23. set up—that is, raise up by divine appointment; alluding to the declaration of God to David, "I will set up thy seed after thee" (2Sa 7:12); and, "Yet have I set My king on My holy hill of Zion" (Ps 2:6; compare Ac 2:30; 13:23).

one shepherd—literally, "a Shepherd, one": singularly and pre-eminently one: the only one of His kind, to whom none is comparable (So 5:10). The Lord Jesus refers to this prophecy (Joh 10:14), "I am THE Good Shepherd." Also "one" as uniting in one the heretofore divided kingdoms of Israel and Judah, and also "gathering together in one all things in Christ, both which are in heaven and on earth" (Eph 1:10); thus healing worse breaches than that between Israel and Judah (Col 1:20). "God by Him reconciling all things unto Himself, whether things in earth or in heaven."

David—the antitypical David, Messiah, of the seed of David, which no other king after the captivity was: who was fully, what David was only in a degree, "the man after God's own heart." Also, David means beloved: Messiah was truly God's beloved Son (Isa 42:1; Mt 3:17). Shepherd means King, rather than religious instructor; in this pre-eminently He was the true David, who was the Shepherd King (Lu 1:32, 33). Messiah is called "David" in Isa 55:3, 4; Jer 30:9; Ho 3:5.

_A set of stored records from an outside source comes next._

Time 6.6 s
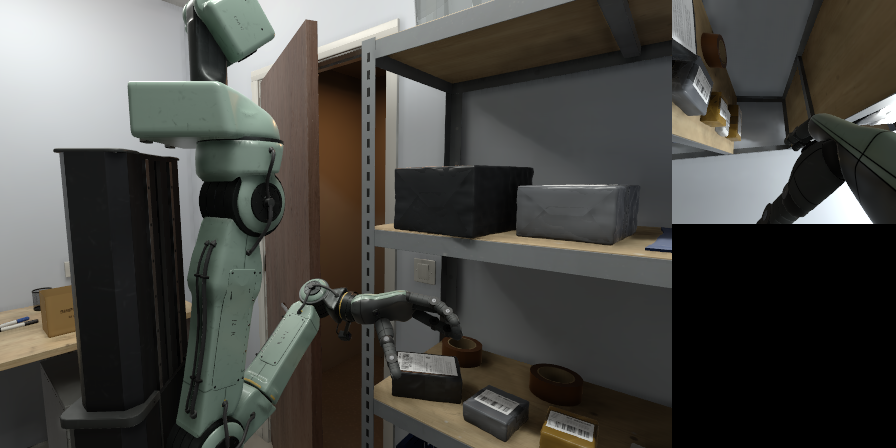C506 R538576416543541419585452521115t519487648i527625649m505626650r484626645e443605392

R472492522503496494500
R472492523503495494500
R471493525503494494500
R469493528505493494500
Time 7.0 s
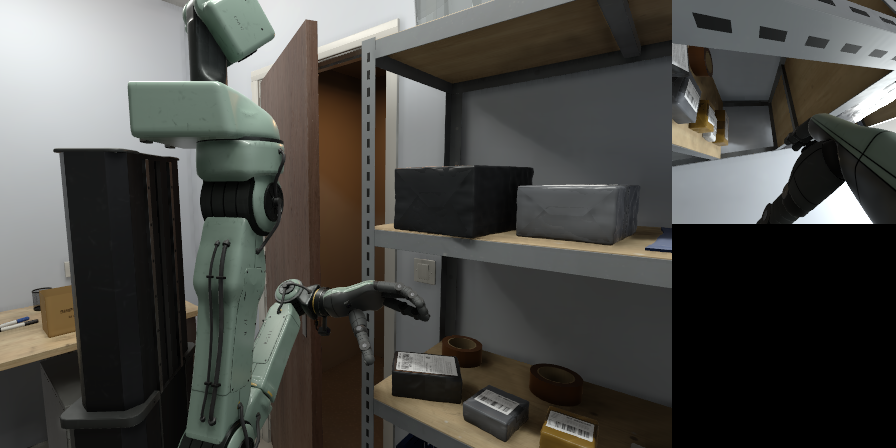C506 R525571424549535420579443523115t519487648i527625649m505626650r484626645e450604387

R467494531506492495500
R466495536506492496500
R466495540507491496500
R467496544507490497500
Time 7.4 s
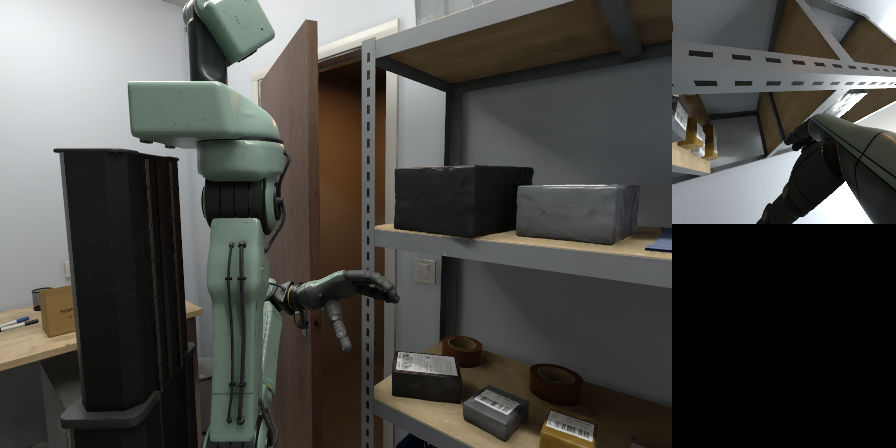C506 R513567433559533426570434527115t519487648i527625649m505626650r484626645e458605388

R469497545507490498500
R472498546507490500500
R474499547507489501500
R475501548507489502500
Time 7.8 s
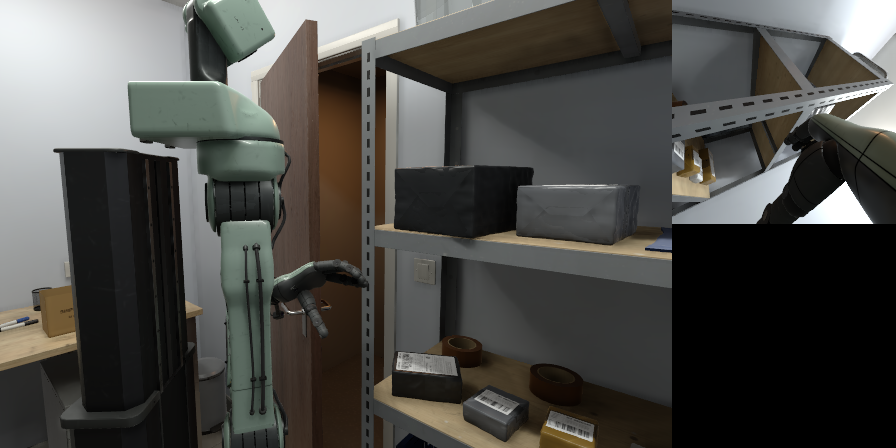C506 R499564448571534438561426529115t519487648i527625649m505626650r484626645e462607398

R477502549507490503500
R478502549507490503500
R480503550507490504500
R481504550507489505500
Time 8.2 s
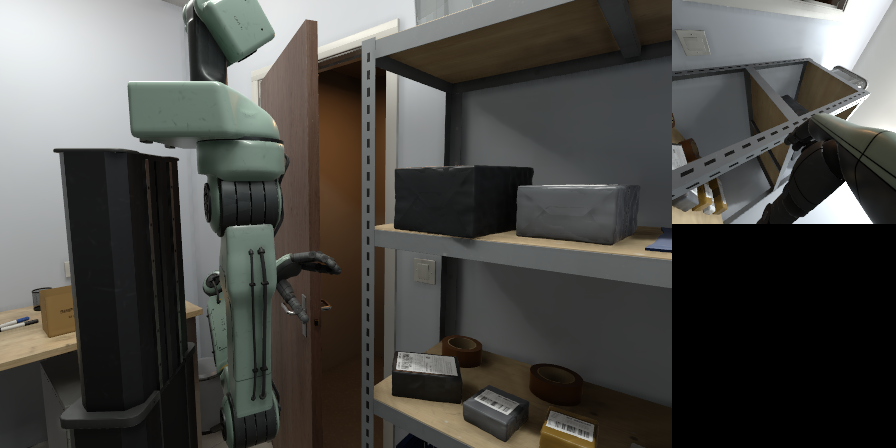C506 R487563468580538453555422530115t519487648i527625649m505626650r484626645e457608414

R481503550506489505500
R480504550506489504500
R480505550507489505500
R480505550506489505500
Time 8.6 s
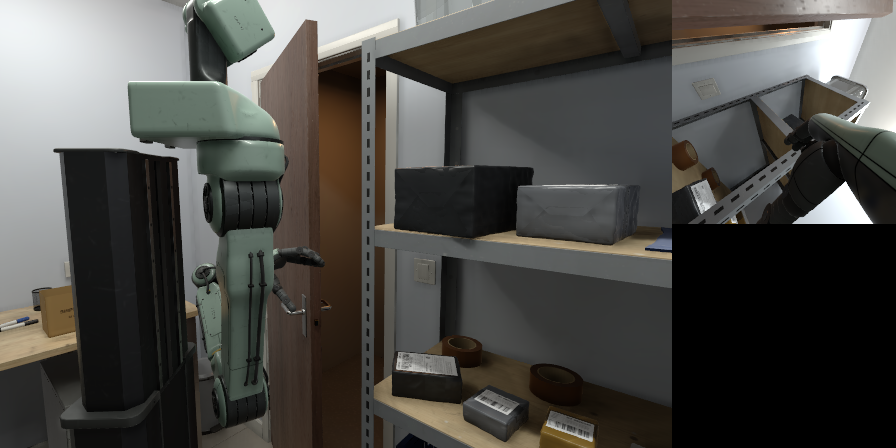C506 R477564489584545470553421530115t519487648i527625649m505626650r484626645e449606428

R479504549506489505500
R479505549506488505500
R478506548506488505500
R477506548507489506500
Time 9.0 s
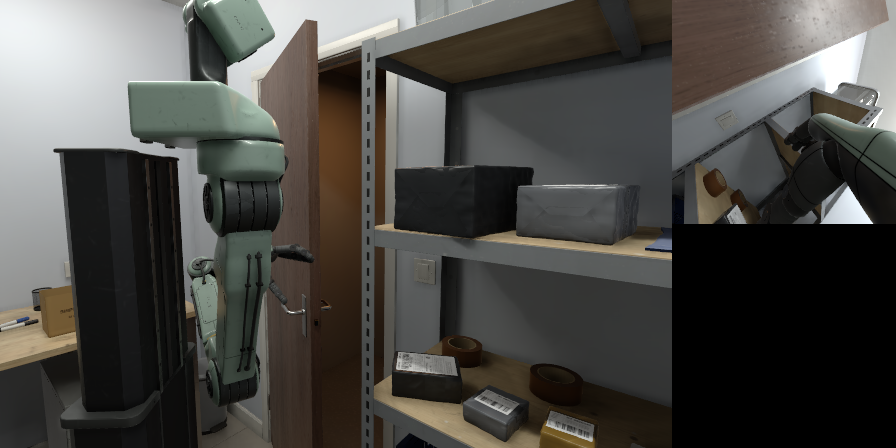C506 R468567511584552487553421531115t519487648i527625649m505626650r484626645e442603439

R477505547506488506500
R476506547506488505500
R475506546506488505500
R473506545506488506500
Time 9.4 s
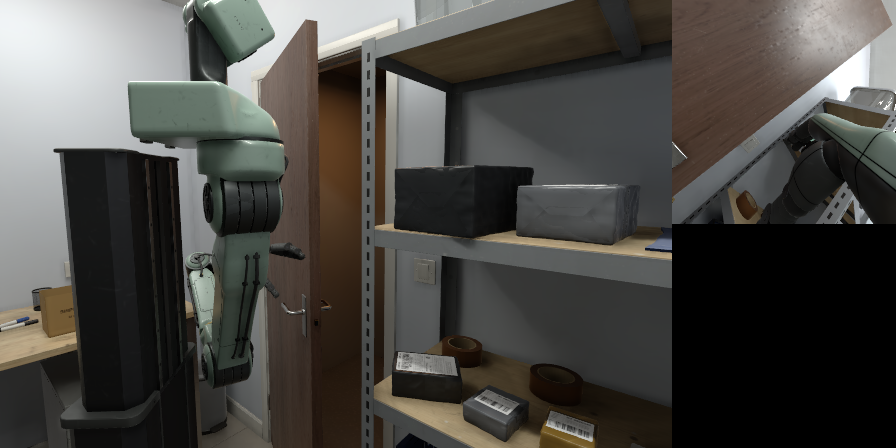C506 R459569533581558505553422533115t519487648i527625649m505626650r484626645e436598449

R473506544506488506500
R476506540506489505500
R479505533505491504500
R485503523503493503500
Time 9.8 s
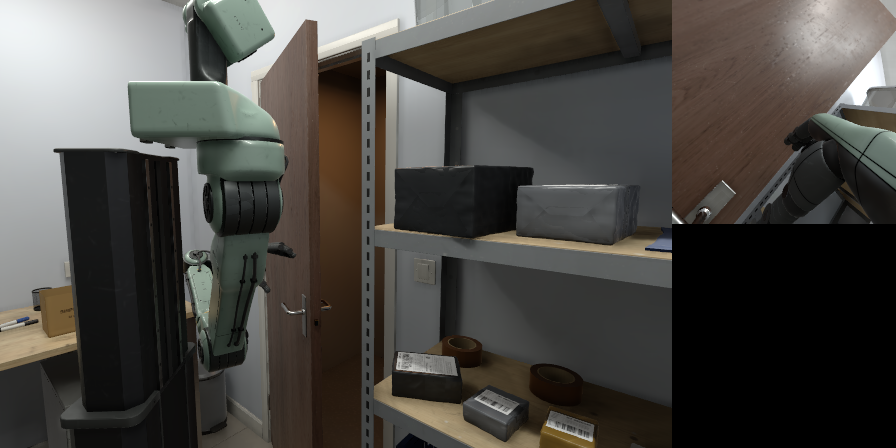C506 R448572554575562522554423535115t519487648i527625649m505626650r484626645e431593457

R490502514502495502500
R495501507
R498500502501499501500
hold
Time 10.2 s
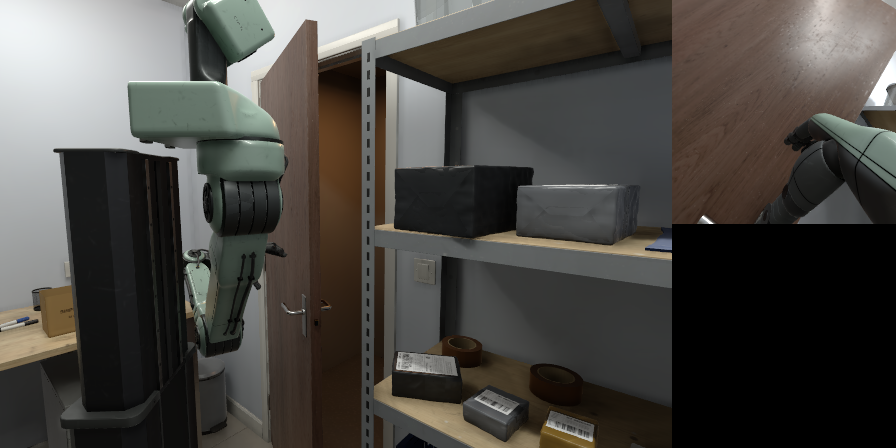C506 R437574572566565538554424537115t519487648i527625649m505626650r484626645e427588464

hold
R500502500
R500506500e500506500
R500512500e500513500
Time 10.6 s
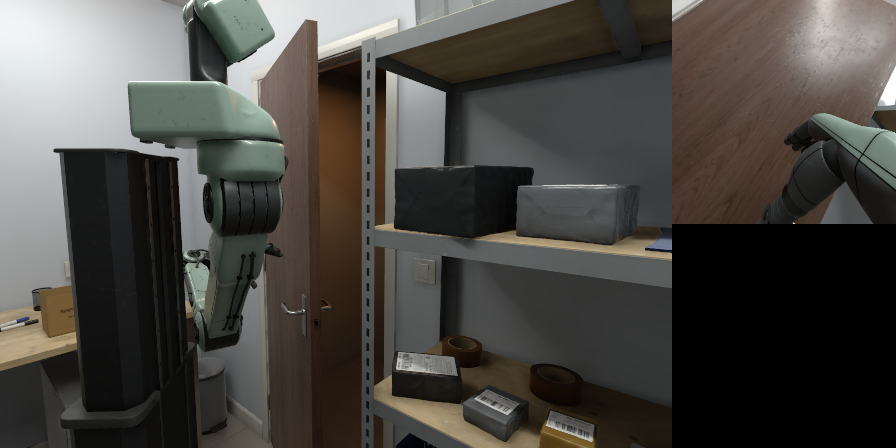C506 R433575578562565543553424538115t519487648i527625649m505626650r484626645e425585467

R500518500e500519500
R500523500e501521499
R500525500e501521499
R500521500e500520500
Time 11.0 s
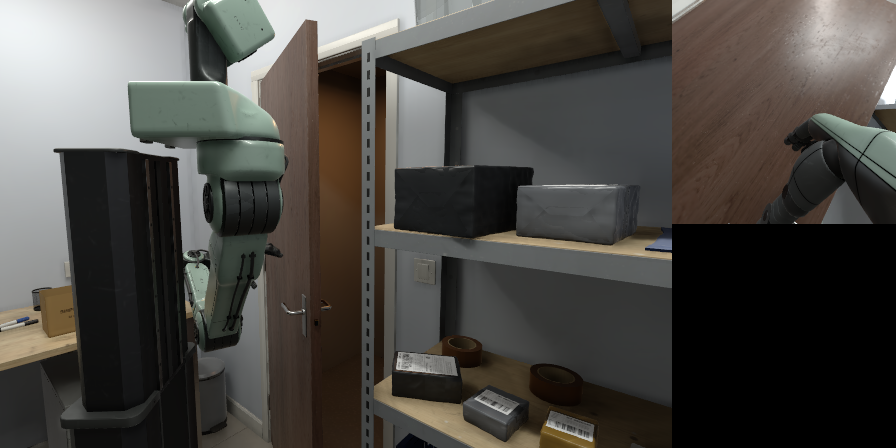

24. my servant—implying fitness for ruling in the name of God, not pursuing a self-chosen course, as other kings, but acting as the faithful administrator of the will of God; Messiah realized fully this character (Ps 40:7, 8; Isa 42:1; 49:3, 6; 53:11; Php 2:7), which David typically and partially represented (Ac 13:36); so He is the fittest person to wield the world scepter, abused by all the world kings (Da 2:34, 35, 44, 45).

25. covenant of peace … evil beasts … to cease … dwell safely—The original promise of the law (Le 26:6) shall be realized for the first time fully under Messiah (Isa 11:6-9; 35:9; Ho 2:18).

26. them and the places round about my hill—The Jews, and Zion, God's hill (Ps 2:6), are to be sources of blessing, not merely to themselves, but to the surrounding heathen (Isa 19:24; 56:6, 7; 60:3; Mic 5:7; Zec 8:13). The literal fulfilment is, however, the primary one, though the spiritual also is designed. In correspondence with the settled reign of righteousness internally, all is to be prosperity externally, fertilizing showers (according to the promise of the ancient covenant, Le 26:4; Ps 68:9; Mal 3:10), and productive trees and lands (Eze 34:27). Thus shall they realize the image of Eze 34:14; namely, a flock richly pastured by God Himself.

27. served themselves of them—availed themselves of their services, as if the Jews were their slaves (Jer 22:13; 25:14; compare Ge 15:13; Ex 1:14).

28. dwell safely—(Jer 23:6).

29. plant of renown—Messiah, the "Rod" and "Branch" (Isa 11:1), the "righteous Branch" (Jer 23:5), who shall obtain for them "renown." Fairbairn less probably translates, "A plantation for a name," that is, a flourishing condition, represented as a garden (alluding to Eden, Ge 2:8-11, with its various trees, good for food and pleasant to the sight), the planting of the Lord (Isa 60:21; 61:3), and an object of "renown" among the heathen.

31. ye my flock … are men—not merely an explanation of the image, as Jerome represents. But as God had promised many things which mere "men" could not expect to realize, He shows that it is not from man's might their realization is to be looked for, but from God, who would perform them for His covenant-people, "His flock" [Rosenmuller]. When we realize most our weakness and God's power and faithfulness to His covenant, we are in the fittest state for receiving His blessings.